The abstract reads, “This work presents the fabrication of 3D‐printed composite objects based on copper(II) 1D coordination polymer (CP1) decorated with thymine along its chains with potential utility as an environmental humidity sensor and as a water sensor in organic solvents. This new composite object has a remarkable sensitivity, ranging from 0.3% to 4% of water in organic solvents. The sensing capacity is related to the structural transformation due to the loss of water molecules that CP1 undergoes with temperature or by solvent molecules’ competition, which induces significant change in color simultaneously. The CP1 and 3D printed materials are stable in air over 1 year and also at biological pHs (5–7), therefore suggesting potential applications as robust colorimetric sensors. These results open the door to generate a family of new 3D printed materials based on the integration of multifunctional coordination polymers with organic polymers.”

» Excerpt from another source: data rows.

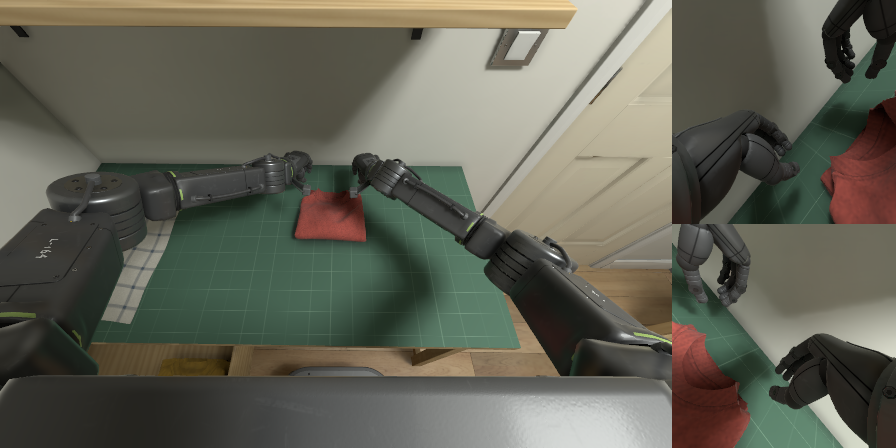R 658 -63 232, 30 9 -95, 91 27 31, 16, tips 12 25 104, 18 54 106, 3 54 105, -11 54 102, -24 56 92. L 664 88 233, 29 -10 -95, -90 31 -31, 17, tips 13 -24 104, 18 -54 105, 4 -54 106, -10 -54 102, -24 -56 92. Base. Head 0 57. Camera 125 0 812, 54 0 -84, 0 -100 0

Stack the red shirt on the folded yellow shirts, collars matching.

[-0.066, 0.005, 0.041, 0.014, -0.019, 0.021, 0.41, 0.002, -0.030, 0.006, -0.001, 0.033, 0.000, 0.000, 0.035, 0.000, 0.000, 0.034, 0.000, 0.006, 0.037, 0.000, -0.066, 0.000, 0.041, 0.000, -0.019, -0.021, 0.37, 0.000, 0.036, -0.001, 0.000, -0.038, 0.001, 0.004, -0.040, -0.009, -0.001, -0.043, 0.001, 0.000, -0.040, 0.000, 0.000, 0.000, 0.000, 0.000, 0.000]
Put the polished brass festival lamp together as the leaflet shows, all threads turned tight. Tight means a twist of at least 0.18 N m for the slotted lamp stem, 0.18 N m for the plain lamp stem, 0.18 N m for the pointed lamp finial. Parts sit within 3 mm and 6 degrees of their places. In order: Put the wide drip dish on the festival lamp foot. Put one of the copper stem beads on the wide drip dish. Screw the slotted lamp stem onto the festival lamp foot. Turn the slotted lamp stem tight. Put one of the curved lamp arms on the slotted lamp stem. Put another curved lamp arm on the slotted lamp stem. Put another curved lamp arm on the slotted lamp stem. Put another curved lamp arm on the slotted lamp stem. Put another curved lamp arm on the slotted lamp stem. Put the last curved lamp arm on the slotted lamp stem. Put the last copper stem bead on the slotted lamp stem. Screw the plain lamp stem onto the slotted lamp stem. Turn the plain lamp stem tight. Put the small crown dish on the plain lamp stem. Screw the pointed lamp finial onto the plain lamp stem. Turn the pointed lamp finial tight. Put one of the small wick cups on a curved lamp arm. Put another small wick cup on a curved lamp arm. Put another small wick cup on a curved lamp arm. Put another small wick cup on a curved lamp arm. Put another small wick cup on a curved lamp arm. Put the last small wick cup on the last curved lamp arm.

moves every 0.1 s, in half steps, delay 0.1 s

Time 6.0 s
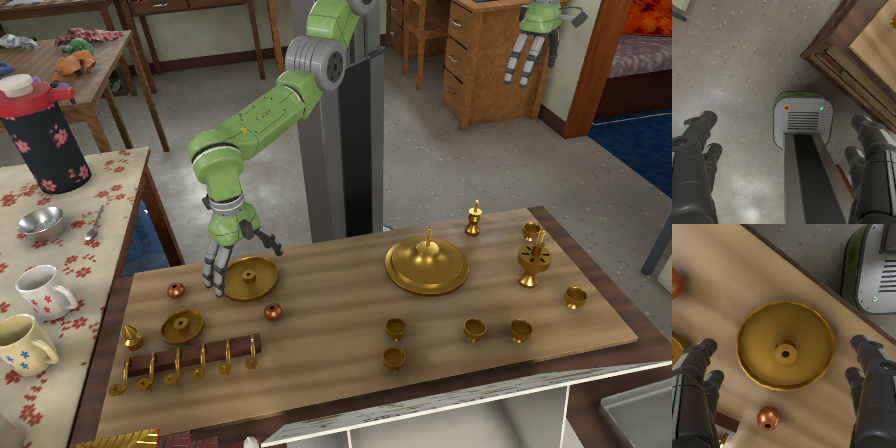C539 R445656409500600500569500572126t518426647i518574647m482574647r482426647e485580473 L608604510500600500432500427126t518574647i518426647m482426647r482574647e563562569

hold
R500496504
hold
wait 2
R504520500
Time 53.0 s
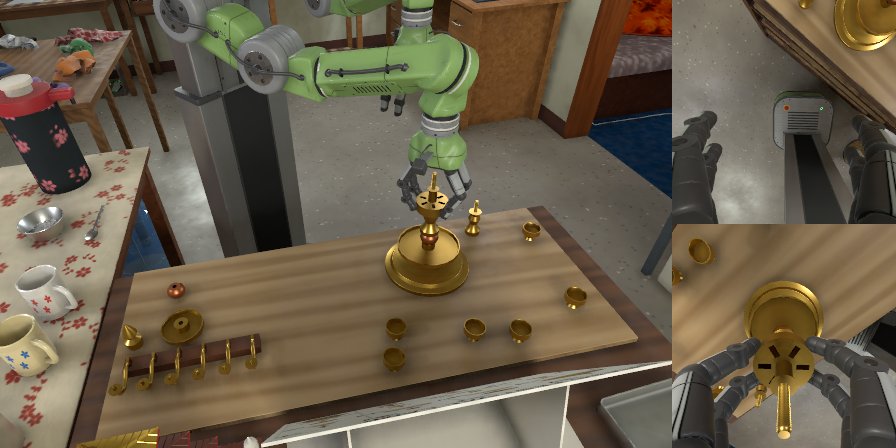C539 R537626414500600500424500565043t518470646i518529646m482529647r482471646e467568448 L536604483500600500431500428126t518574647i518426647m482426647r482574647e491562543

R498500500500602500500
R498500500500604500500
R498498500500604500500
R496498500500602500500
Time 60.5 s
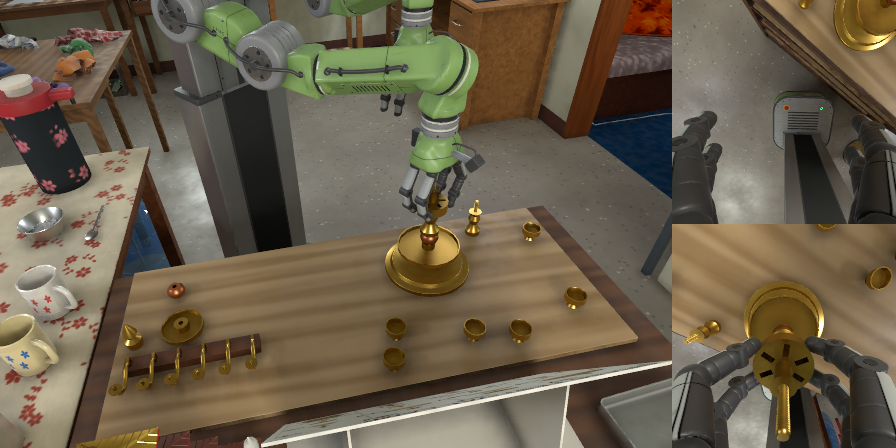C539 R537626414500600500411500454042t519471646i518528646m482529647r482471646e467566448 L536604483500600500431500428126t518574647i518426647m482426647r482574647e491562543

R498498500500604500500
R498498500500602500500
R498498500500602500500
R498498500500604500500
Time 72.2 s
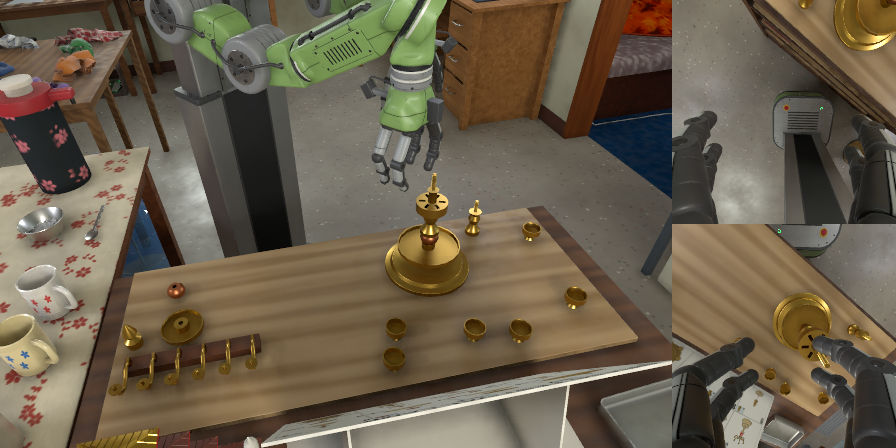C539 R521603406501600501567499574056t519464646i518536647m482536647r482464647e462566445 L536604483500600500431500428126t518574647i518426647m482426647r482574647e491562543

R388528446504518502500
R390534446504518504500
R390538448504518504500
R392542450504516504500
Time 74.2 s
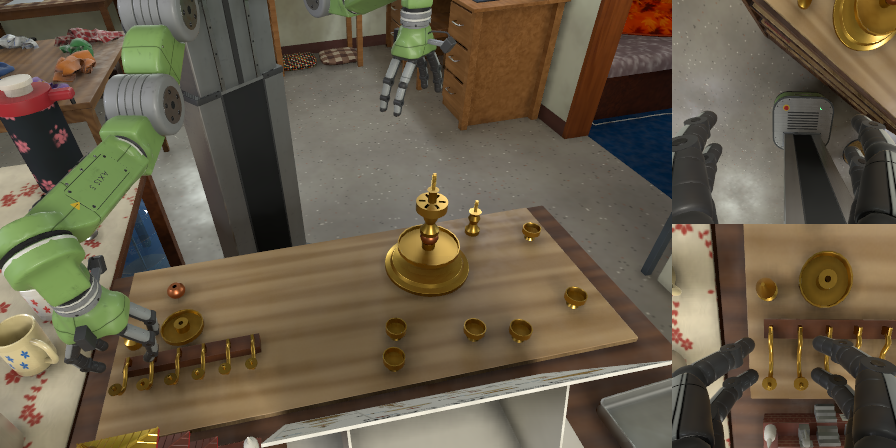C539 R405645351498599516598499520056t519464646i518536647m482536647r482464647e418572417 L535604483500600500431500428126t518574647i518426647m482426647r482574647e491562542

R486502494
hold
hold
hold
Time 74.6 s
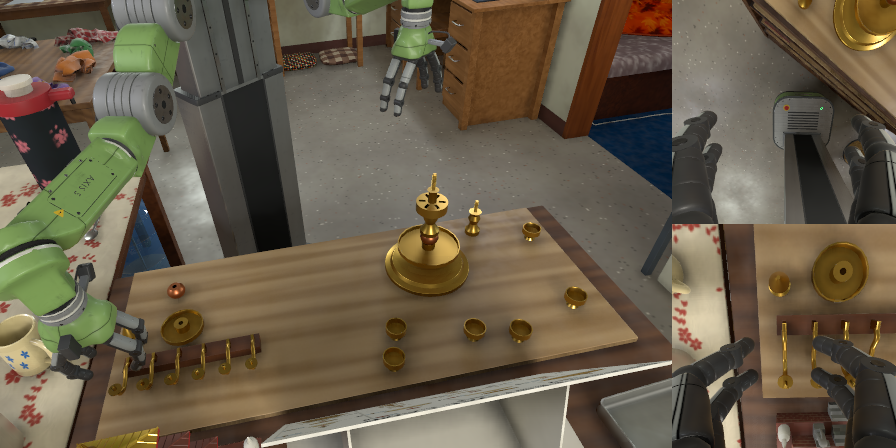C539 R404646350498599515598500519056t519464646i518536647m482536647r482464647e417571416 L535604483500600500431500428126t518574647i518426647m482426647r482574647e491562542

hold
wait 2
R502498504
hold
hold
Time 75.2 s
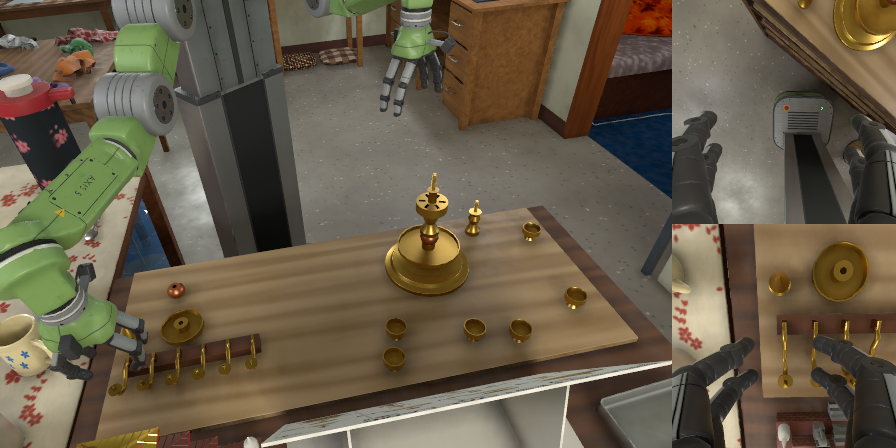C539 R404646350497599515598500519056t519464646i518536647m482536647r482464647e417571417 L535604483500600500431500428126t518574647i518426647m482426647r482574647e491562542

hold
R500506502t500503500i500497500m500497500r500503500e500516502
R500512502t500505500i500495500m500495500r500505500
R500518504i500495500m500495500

3D printed sensors have many potential uses, such as cardiac research, an early warning system for wildfires, and other water-related applications, like determining how much water a plant is using. But the demand is increasing across many industries for responsive sensors that can quickly change, in a simple way, when they are exposed to specific molecules…such as water, which is one of the most common chemicals monitored by these types of sensors.

“Understanding how much water is present in a certain environment or material is important. For example, if there is too much water in oils they may not lubricate machines well, whilst with too much water in fuel, it may not burn properly,” explained scientist Michael Wharmby, a co-author of the paper and head of DESY’s beamline P02.1.

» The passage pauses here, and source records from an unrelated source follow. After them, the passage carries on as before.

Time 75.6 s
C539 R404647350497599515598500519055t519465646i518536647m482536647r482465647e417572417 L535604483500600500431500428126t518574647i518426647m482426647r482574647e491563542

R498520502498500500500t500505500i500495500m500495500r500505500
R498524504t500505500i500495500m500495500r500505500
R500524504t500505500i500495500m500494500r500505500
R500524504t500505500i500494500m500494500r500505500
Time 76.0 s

DESY, a national research center in Germany, operates particle accelerators, and the team examined their new sensor material with the X-ray light source PETRA III at Wharmby’s beamline. Using X-rays to investigate the material allowed the team to better understand the internal structural changes that water triggers, which lead to the color change.

Additionally, these high energy X-rays revealed that the functional part of the material – the versatile copper-based coordination polymer – was in fact working.

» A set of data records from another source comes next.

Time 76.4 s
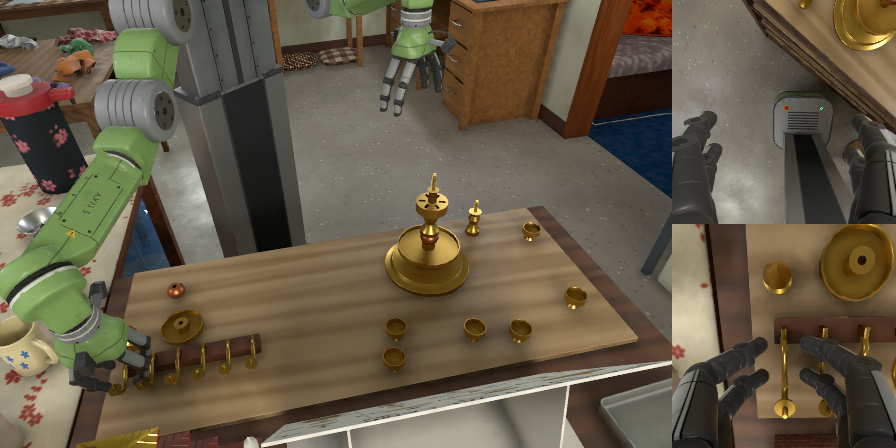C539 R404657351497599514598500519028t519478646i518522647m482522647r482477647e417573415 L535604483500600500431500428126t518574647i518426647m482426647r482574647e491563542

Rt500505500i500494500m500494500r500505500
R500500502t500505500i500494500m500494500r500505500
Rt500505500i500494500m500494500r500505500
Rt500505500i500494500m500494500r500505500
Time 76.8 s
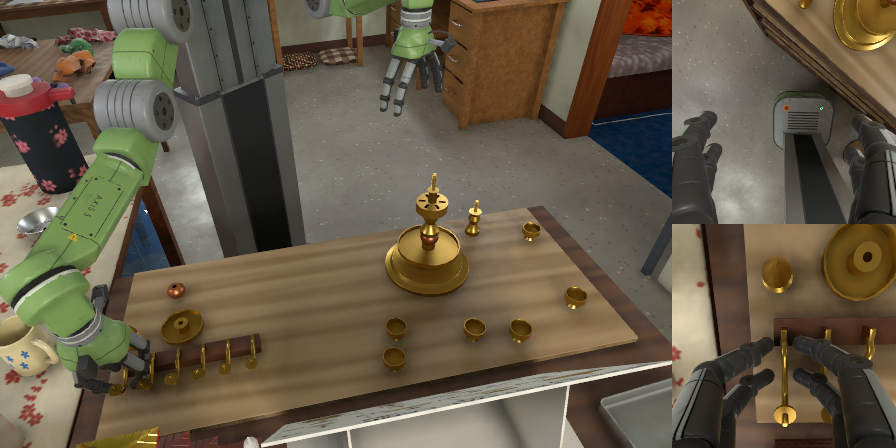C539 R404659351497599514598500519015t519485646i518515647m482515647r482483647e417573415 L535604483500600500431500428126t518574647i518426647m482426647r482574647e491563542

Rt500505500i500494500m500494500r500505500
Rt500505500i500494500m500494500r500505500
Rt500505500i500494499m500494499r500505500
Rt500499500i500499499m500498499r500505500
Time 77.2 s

José Ignacio Martínez, a co-author of the paper from ICMM-CSIC, said, “Having understood this, we were able to model the physics of this change.”

This compound, known as CP1, consists of a water molecule that’s bound to a central copper atom. Once the sample is heated i[ to a certain temperature, the water molecule is removed, which then leads to the material going through a reversible structural reorganization that ultimately causes the color to change.

“On heating the compound to 60 degrees Celsius, it changes colour from blue to purple. This change can be reversed by leaving it in air, putting it in water, or putting it in a solvent with trace amounts of water in it,” explained Amo-Ochoa.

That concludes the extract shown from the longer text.